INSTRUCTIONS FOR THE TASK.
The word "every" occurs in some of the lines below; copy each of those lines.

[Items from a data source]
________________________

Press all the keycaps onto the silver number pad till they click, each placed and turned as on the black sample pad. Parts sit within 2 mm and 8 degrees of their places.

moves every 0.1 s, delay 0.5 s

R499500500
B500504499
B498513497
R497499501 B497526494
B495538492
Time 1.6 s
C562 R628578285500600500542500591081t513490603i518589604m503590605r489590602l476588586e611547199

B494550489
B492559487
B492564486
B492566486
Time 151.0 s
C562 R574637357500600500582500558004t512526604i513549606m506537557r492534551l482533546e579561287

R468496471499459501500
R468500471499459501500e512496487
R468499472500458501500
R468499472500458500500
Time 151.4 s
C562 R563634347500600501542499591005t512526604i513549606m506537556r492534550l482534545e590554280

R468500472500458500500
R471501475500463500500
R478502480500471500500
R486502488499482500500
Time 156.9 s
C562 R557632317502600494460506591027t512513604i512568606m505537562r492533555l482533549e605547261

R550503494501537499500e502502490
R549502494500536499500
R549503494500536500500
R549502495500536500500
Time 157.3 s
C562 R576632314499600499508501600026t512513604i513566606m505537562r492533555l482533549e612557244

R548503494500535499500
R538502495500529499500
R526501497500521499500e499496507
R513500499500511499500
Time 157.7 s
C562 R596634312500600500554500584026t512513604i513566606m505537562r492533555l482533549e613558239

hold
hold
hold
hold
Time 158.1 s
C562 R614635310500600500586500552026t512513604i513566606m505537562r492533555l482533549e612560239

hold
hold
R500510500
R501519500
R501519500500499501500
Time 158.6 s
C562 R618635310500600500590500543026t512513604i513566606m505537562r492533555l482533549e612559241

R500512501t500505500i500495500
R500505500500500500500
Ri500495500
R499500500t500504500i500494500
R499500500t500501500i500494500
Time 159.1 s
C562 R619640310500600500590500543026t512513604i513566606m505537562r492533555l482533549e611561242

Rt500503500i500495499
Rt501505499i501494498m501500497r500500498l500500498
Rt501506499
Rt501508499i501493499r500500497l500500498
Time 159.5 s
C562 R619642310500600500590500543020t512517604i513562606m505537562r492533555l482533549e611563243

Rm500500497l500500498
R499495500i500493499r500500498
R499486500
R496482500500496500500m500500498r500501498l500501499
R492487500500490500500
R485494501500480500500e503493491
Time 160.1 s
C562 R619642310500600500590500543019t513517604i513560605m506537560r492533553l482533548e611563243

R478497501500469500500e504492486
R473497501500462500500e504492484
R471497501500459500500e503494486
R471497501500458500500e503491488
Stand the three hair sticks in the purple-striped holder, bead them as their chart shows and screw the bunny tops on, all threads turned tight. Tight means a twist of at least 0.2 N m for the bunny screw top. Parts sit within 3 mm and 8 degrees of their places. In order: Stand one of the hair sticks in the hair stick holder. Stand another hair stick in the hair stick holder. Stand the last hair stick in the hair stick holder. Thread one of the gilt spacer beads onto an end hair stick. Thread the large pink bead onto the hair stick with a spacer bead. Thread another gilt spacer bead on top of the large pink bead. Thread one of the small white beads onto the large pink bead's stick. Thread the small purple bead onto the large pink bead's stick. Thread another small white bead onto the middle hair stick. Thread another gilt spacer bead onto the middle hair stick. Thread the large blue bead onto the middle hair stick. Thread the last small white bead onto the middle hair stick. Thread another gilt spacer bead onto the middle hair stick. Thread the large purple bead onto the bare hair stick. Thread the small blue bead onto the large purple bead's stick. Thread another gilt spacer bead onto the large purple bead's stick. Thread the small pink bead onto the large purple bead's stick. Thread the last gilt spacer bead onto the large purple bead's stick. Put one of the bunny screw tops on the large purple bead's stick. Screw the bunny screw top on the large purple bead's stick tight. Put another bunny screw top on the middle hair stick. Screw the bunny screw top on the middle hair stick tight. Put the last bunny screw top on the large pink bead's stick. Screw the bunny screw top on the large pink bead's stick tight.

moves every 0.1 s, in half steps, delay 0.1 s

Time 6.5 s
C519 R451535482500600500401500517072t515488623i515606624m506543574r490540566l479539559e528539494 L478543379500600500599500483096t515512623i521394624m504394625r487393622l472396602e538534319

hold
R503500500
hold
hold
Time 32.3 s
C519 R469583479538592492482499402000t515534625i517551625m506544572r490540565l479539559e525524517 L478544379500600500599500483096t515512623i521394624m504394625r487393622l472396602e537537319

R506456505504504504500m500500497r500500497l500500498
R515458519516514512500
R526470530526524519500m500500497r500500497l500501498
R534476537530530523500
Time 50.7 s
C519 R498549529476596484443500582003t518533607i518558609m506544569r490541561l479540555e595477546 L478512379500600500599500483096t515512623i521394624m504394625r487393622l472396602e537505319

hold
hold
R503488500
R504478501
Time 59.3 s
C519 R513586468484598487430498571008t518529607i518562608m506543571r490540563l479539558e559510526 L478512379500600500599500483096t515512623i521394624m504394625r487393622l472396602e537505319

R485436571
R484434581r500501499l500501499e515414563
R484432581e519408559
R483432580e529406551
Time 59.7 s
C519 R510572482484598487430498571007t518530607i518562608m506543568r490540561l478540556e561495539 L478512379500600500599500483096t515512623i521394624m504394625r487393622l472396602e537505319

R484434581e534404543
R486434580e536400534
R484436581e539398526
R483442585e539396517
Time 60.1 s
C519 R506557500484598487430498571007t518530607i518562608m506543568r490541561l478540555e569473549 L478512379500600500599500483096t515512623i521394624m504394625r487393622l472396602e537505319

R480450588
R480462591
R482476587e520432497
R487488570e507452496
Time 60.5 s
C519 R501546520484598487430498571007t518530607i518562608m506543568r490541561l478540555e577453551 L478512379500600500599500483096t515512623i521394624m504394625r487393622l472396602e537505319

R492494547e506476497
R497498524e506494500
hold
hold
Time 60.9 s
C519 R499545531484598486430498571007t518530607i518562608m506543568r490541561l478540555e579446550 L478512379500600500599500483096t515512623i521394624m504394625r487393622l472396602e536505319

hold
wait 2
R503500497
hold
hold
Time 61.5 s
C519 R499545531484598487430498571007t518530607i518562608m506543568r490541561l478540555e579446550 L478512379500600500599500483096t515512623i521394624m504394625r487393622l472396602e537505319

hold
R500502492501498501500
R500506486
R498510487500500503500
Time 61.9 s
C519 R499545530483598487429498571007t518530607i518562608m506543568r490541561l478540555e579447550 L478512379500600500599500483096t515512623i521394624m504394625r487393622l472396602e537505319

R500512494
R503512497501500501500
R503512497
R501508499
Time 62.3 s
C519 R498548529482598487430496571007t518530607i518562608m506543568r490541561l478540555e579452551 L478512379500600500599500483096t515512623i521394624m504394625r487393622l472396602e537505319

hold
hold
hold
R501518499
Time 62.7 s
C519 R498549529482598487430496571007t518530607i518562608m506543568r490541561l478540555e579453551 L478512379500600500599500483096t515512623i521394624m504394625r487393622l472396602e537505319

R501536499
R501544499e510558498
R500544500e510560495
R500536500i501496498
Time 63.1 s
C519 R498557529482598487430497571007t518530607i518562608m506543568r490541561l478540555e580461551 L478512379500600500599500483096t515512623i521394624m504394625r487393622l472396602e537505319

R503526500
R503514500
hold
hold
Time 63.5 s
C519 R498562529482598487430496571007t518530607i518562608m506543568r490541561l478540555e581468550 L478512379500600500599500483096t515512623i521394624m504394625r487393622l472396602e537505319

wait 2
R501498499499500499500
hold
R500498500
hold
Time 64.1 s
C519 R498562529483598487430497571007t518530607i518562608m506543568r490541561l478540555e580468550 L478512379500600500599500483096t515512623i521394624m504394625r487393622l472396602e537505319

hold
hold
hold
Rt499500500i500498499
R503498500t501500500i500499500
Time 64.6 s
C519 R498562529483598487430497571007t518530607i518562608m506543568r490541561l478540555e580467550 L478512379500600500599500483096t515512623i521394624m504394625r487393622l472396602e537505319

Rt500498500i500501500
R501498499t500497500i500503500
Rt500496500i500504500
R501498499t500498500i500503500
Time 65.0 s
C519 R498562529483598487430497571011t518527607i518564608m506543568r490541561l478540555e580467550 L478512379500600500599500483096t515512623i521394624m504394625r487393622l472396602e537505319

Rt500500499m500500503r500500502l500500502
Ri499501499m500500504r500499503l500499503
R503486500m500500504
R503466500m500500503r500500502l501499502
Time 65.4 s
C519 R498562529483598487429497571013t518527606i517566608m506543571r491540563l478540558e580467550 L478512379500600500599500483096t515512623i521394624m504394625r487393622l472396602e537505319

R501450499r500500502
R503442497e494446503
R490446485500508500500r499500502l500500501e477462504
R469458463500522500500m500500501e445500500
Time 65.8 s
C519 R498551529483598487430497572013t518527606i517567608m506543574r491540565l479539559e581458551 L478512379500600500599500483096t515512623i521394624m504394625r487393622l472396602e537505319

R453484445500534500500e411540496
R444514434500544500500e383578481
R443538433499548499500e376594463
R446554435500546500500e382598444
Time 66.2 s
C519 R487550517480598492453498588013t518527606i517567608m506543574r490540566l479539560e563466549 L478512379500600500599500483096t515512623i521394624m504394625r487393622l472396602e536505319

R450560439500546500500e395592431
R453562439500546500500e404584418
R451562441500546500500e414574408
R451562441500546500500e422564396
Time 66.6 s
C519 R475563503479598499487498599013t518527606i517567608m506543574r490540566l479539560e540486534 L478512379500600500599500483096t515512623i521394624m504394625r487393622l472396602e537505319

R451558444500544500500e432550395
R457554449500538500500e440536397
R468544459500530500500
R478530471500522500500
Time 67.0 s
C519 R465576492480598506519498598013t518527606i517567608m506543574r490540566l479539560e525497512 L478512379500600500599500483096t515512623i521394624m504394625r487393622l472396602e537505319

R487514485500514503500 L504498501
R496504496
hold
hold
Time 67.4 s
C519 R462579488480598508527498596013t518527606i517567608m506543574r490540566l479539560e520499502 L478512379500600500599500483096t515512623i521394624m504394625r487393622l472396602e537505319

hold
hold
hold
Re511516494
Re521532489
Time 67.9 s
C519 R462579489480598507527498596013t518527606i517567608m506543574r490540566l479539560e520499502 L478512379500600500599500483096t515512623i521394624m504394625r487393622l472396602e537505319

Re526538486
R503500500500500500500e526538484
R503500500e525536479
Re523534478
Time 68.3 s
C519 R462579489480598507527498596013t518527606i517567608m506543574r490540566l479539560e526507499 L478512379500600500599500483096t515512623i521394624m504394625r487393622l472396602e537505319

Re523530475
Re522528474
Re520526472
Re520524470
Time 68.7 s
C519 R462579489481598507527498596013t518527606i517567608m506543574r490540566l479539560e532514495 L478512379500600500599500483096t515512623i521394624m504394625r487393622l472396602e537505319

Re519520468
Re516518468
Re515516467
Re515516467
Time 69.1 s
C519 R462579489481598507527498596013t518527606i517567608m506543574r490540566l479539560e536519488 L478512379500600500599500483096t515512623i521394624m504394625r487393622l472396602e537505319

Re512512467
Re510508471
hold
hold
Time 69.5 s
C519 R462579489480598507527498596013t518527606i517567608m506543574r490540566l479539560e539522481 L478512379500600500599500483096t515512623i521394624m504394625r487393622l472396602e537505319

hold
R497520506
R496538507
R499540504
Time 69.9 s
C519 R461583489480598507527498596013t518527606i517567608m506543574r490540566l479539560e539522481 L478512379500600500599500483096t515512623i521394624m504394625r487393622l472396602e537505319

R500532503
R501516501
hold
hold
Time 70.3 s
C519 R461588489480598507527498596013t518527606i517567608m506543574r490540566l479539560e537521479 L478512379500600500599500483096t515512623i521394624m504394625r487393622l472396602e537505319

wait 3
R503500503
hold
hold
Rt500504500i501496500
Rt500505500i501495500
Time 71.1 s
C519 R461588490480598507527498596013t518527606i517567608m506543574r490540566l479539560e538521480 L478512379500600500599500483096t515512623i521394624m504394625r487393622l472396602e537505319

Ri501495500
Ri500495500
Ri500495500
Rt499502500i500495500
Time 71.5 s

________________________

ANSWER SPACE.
moves every 0.1 s, delay 0.5 s
moves every 0.1 s, in half steps, delay 0.1 s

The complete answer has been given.